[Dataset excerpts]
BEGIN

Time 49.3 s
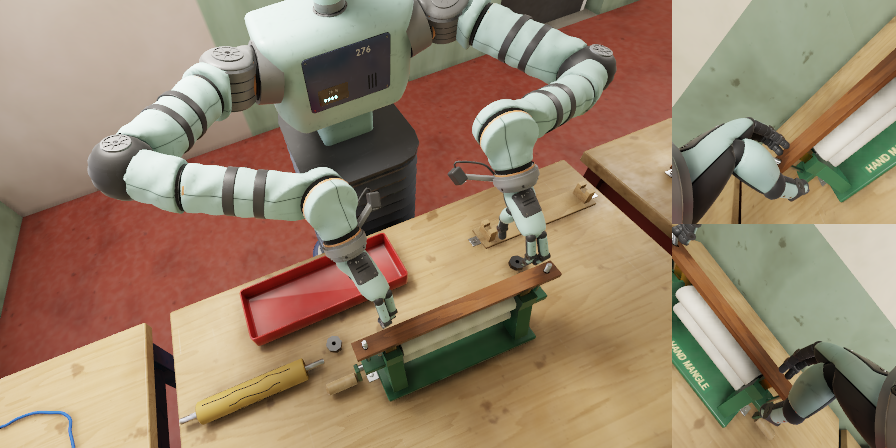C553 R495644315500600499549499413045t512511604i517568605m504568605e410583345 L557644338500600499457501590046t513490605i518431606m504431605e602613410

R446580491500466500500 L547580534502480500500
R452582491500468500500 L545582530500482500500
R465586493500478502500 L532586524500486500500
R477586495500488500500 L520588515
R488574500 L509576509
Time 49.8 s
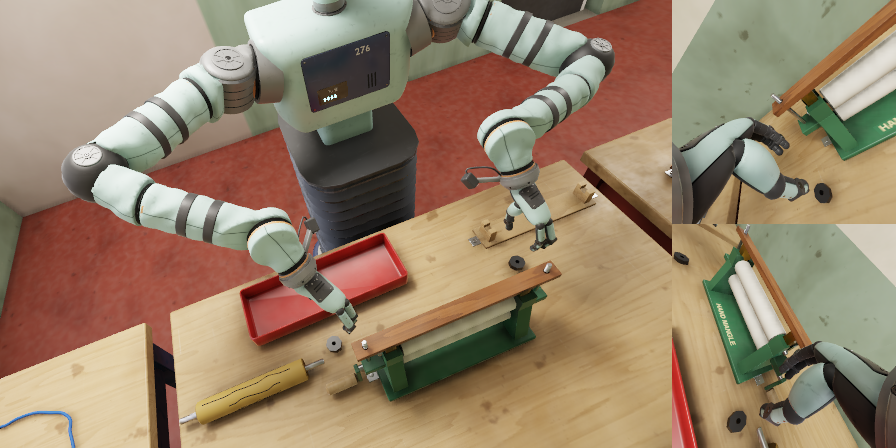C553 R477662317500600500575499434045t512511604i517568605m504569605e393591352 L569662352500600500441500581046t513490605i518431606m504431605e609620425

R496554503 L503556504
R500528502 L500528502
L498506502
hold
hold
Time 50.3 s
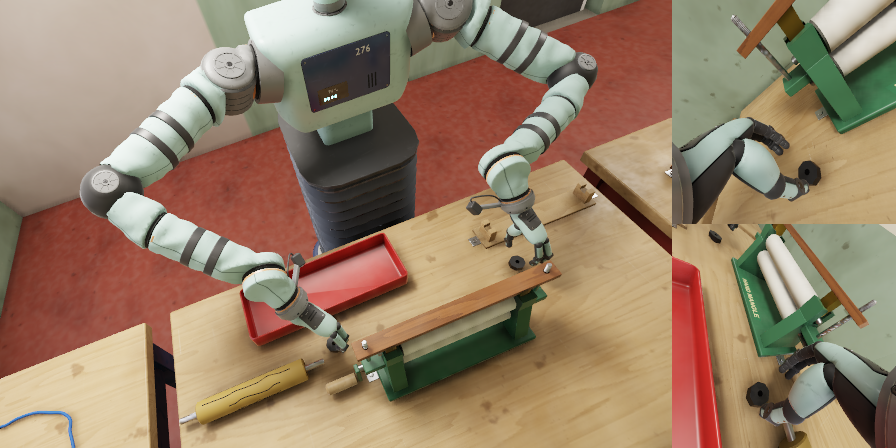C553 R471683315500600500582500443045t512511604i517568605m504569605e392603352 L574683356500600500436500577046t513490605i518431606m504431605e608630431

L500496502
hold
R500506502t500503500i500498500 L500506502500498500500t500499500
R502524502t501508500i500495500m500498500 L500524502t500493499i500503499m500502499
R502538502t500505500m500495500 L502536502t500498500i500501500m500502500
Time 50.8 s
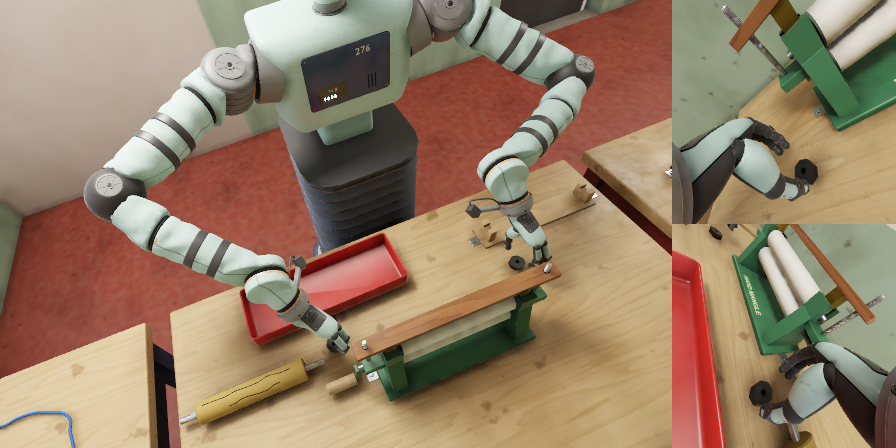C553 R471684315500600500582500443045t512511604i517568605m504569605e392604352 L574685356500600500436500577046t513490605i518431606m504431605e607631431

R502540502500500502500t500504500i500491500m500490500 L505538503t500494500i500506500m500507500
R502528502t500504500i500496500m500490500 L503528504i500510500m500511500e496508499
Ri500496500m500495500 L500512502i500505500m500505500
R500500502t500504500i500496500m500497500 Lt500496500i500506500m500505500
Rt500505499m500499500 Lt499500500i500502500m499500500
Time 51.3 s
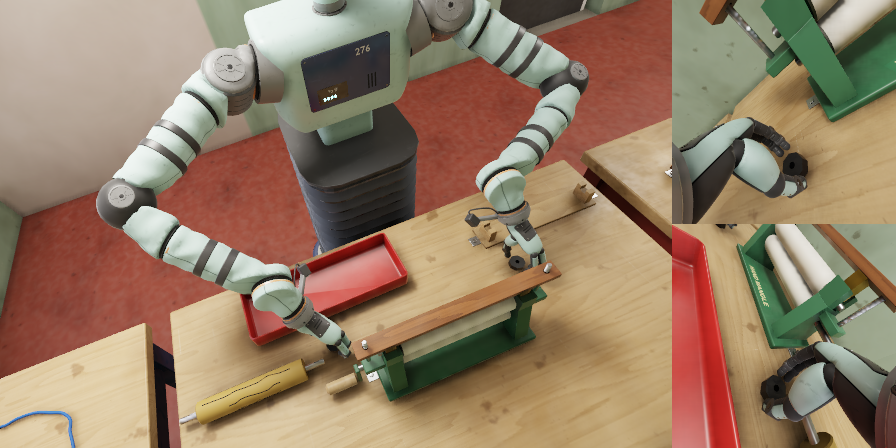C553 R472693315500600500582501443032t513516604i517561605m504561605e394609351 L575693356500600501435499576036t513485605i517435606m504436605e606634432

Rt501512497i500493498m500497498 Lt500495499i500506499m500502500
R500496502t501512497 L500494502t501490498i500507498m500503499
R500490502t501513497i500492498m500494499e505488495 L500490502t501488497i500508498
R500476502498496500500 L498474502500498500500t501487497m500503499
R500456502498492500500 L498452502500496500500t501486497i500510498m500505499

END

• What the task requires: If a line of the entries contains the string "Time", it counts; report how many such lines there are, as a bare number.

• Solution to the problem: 5